No paradox of contemporary politics is filled with a more
poignant irony than the discrepancy between the efforts of well-meaning
idealists who stubbornly insist on regarding as "inalienable" those
human rights, which are enjoyed only by citizens of the most prosperous and
civilized countries, and the situation of the rightless themselves. Their
situation has deteriorated just as stubbornly, until the internment camp—prior
to the second World War the exception rather than the rule for the stateless—has
become the routine solution for the problem of domicile of the "displaced
persons."
Even the terminology applied to the stateless has
deteriorated. The term "stateless" at least acknowledged the fact
that these persons had lost the protection of their government and required
international agreements for safeguarding their legal status. The post-war term
"displaced persons" was invented during the war for the express
purpose of liquidating statelessness once and for all by ignoring its
existence. Nonrecognition of statelessness always means repatriation, i.e.,
deportation to a country of origin, which either refuses to recognize the
prospective repatriate as a citizen, or, on the contrary, urgently wants him
back for punishment. (H.Arendt, OT, p.279)
With enviable and characteristic perspicacity, in this
striking passage from her magnum opus, The Origins of Totalitarianism,
Hannah Arendt encapsulates the main categories and the leading themes that
surround the theory of the modern State and simultaneously identifies the
frightening faultline that traverses the political reality of the State and
threatens its very existence and that of its polity.
The “well-meaning idealists” who clamour for “inalienable
human rights” make the appallingly astounding mistake of assuming or perhaps
pretending that there exist in life “human rights” that are “inalienable”. In
its crude and starry-eyed credulity, this belief amounts to the pretence that
somewhere in the firmament of stars or in the blue vault of the sky there exist
real and indestructible objects called “human rights” that no human force can
“alienate” or remove, negate or even obliterate from the reality of human
existence. Utter and contemptible folly! Where is it written, asks Arendt,
echoing Schopenhauer - in what shoal of land or on what sea shore, in what
deepest cave or highest mountain can I find such a “thing”, such a tangible
reality as not just “human rights”, but also human rights that are –
“inalienable”! Show me or anyone else where such a reality or
object actually exists – or even simply why it should actually
exist and how it could exist! (This is Schopenhauer’s
contemptuous yet irresistible chastisement of Kant’s Categorical Imperative and
even of Voltaire’s “enlightened” optimism, not to mention Leibniz’s Panglossian
fantasies.)
This utopian humanistic fantasy is enshrined, of course, in the
American Constitution – “We hold these truths to be self-evident…”. But
if they are “self-evident”, why then “hold” them to be so? No “truth”

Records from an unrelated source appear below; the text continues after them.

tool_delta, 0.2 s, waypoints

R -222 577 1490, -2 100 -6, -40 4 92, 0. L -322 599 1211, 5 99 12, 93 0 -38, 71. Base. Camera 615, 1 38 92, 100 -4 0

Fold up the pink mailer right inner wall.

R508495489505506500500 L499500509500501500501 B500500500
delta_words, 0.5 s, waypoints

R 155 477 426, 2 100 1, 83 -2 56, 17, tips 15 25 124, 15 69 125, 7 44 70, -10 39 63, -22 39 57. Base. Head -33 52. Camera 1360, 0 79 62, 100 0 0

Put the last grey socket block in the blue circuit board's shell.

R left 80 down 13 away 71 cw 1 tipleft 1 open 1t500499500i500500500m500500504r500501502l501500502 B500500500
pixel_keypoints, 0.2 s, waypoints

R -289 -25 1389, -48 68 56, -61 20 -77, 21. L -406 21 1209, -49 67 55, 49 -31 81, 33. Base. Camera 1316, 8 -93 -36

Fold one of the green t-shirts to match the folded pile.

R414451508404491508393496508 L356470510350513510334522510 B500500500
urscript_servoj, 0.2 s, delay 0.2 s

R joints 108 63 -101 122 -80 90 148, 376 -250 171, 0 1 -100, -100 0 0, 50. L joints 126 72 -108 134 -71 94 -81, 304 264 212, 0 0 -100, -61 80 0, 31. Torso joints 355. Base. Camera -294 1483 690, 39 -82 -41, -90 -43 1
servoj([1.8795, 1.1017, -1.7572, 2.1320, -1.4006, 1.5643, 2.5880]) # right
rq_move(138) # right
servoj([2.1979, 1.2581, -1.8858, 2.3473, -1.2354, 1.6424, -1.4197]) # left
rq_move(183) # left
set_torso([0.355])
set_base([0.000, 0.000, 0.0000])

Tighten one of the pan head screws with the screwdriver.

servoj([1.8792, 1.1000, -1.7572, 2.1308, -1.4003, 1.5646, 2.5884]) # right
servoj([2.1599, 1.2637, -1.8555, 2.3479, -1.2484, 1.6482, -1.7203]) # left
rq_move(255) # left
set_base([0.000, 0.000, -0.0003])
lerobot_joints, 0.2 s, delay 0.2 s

can ever be “self-evident”, because then its truthfulness would amount to empty
tautology. (This is the gist of our work on what we have called “Nietzsche’s
Invariance”.) That which is self-evident simply cannot be made explicit –
because the act of rendering it explicit invariably evinces its lack of “self-evidence”.
The American Preamble, of course, would be reprised in typical Gallic
grandiloquence in the French Universal Declaration of the Rights of Man
only three short years after the American Revolution.
In hard stone-cold reality the only “rights” that
exist are those legal rights that can be enforced by a political entity called
the State by means of the twin weapons of legal monopoly over the use of
violence in a given delimited national territory and through the legitimate
assertion of its authority over the citizenry or polity of humans living within
those national boundaries or domain.
This, then, must be the task and end-goal of all realistic
political action: - the erection of a State that can impose on its
subjects or citizenry, its constituency or polity, the observance
of legal rights that arise from the political will of that polity! The tragedy
of all “displaced people” or “refugees” (economic or political) is not that
their “human rights” have been denied or trampled upon – because no such
abstract lunacy exists in reality -, but rather that they suffer the indignity
of “state-lessness”. Not the presence or absence of chimeric “human
rights”, then, but rather the protection of human beings by a “State” able, willing
and ready to protect whatever legal rights it is able to enforce within or even
without its domain or territory bounded by national borders – this is
the crucial question that must be tackled by all of us who are concerned about
the fate of human freedom and welfare. The problem is not that refugees or
displaced people have their human rights denied – because these do not exist;
the problem, the tragedy is that there exist human beings on Earth who
are “state-less”. The crucial problem here, the crux of the biscuit, as
it were, is the State – and to the theory of the State we must turn now.